From rxpgnews.com

Pakistan
Faulty probes overturn Pakistani court convictions
May 9, 2007 - 5:04:16 PM

Karachi, May 9 - Over 70 percent of convictions involving capital punishment handed down by Pakistani trial courts are set aside by superior courts, largely due to defective and inefficient investigation techniques by the police and flaws in the prosecution system, media reports said Wednesday.

Quoting sources in the office of the Sindh advocate-general, Dawn reported that the quality of police investigations in high-profile cases like bomb blasts and sectarian killings 'was not up to the mark and most sentences awarded to the accused by the trial courts were either set aside or commuted by the Sindh High Court'.

In some cases, improper identification parades by magistrates, who left loopholes in the collection of significant evidence was responsible for the setting aside of convictions.

Former Supreme Court judge Nasir Aslam Zahid attributed poor investigations to rampant corruption and political appointees in the police department.

'The conviction rate of anti-terrorism courts is high because when a high-profile case is brought to a low-ranking judge, he comes under immense psychological pressure. But when the same case goes to experienced judges of the high court, they find hardly any evidence in the convictions,' he maintained.

'The criminal justice system in on the brink of collapse in this country. Crimes are being committed all the time and convictions handed down by trial courts are being set aside by superior courts. So, the question is: Where have the real culprits gone?' Zahid fumed.

Defence attorneys had a different take on the issue.

According to them, investigators in Pakistan were in the habit of 'creating and fabricating' evidence instead of collecting it honestly.

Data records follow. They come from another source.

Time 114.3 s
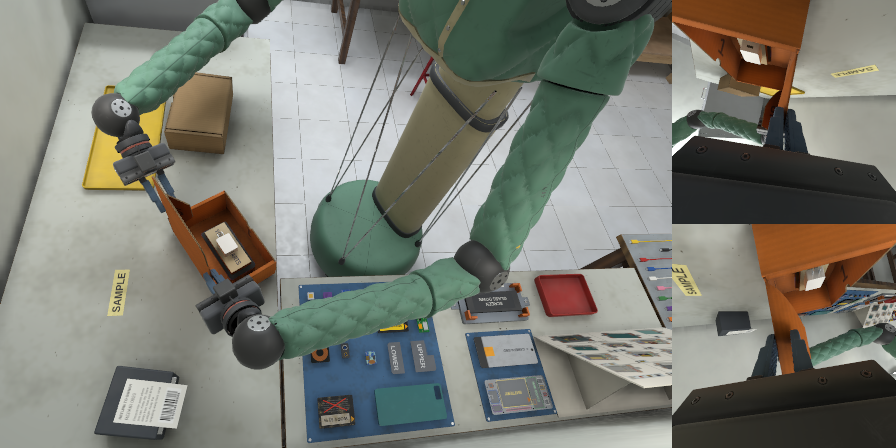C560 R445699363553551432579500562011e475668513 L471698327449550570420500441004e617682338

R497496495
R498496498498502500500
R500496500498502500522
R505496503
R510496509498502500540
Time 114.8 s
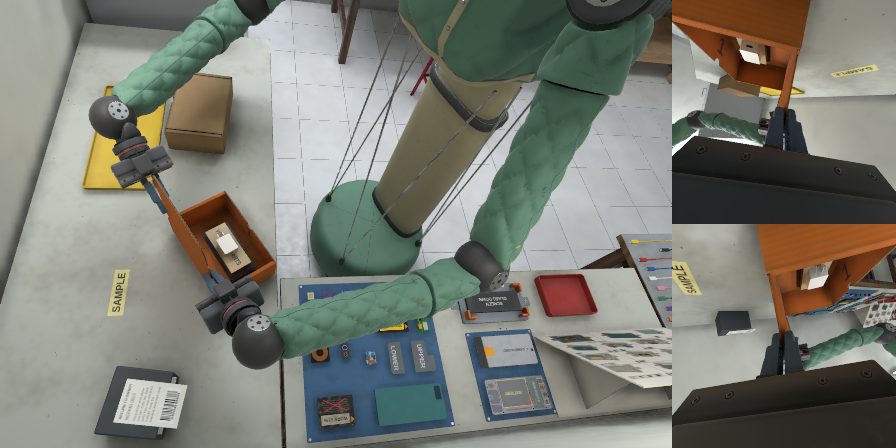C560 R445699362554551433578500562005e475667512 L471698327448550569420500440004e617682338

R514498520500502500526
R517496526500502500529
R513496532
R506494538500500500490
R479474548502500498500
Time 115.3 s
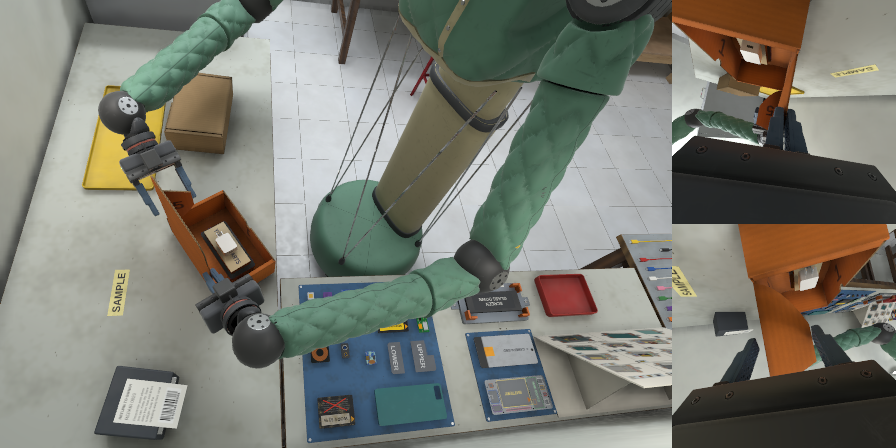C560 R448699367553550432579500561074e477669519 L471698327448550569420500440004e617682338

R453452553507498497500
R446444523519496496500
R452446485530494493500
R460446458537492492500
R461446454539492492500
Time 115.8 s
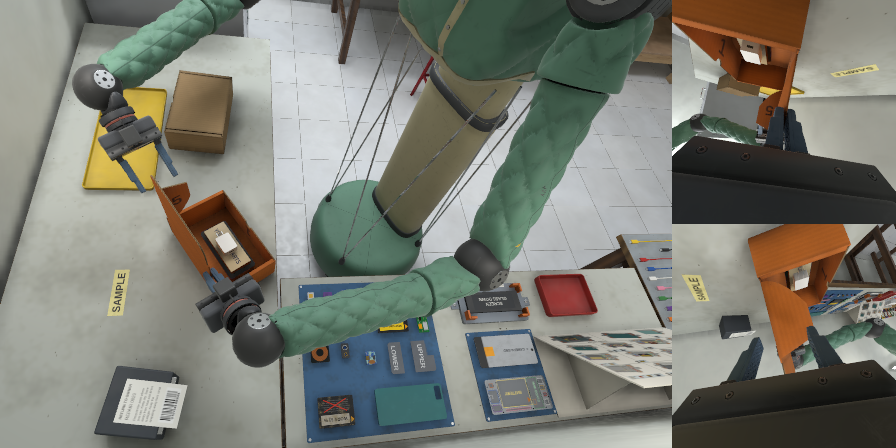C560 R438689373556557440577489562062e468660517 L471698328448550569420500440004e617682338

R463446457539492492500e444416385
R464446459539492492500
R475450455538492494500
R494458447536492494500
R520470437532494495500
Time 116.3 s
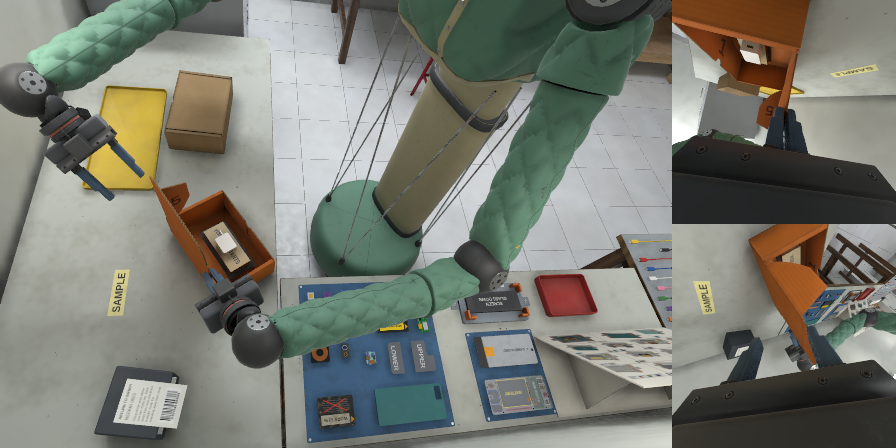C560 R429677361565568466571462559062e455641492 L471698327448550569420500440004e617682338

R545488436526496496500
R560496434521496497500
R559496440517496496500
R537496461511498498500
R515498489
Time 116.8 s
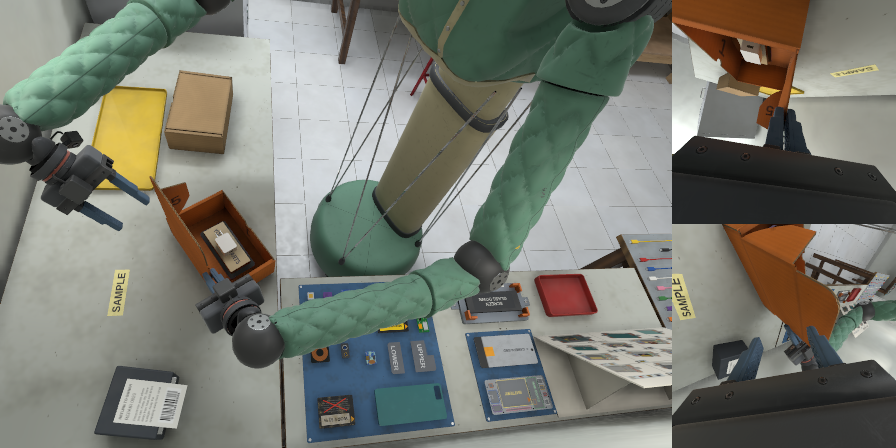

'As a rule, the quality of a police investigation is very poor and investigation officers almost always fail to find direct evidence against defendants. Consequently, they create and set up evidence, shattering their own case,' Dawn quoted lawyer M.R. Syed as saying.

Syed claimed the Sindh High Court set aside convictions of his clients, belonging to outlawed sectarian outfits, in as many as 15 cases over the past 16 months.

According to Syed, there must be direct evidence of eyewitnesses - known in technical parlance as ocular evidence - in cases involving capital punishment, as merely circumstantial evidence and judicial confessions were not adequate to establish the prosecution case.

Three types of evidence are usually admissible in a Pakistani court: ocular evidence, circumstantial evidence and judicial confession.

'It is really hard for an investigating officer to find a real and independent eyewitness to a crime as people do not come forward to record their evidence,' Syed admitted.

'Even I, despite being an attorney, would avoid becoming a witness for the prosecution since there is no witness protection programme in our country,' he contended.

According to Syed, police investigators were not properly trained and unacquainted with modern investigation techniques.

'Lack of knowledge on their part is one of the main reasons for flawed prosecution,' he said.

Mushtaq Ahmed, another lawyer, said the Sindh High Court had allowed at least seven appeals filed by his clients belonging to the Lashkar-i-Jhangvi group and the capital punishment awarded by an anti-terrorism court was set aside.

A prosecution lawyer, who did not wish to be named, said: 'Since a trial court judge himself tries the accused, his opinion is influenced by the behaviour of the defendants and witnesses who appear before him during the trial.

'He sometimes overlooks prosecution flaws. But high court judges examine the record of the trial very minutely and eventually detect the flaws that favour defendants,' the lawyer added.

He said delays in the holding of an identification parade of the accused also adversely affected the prosecution's case.

'Similarly, a delay in the recording of a judicial confession of the accused creates doubts in the mind of a judge,' the lawyer added.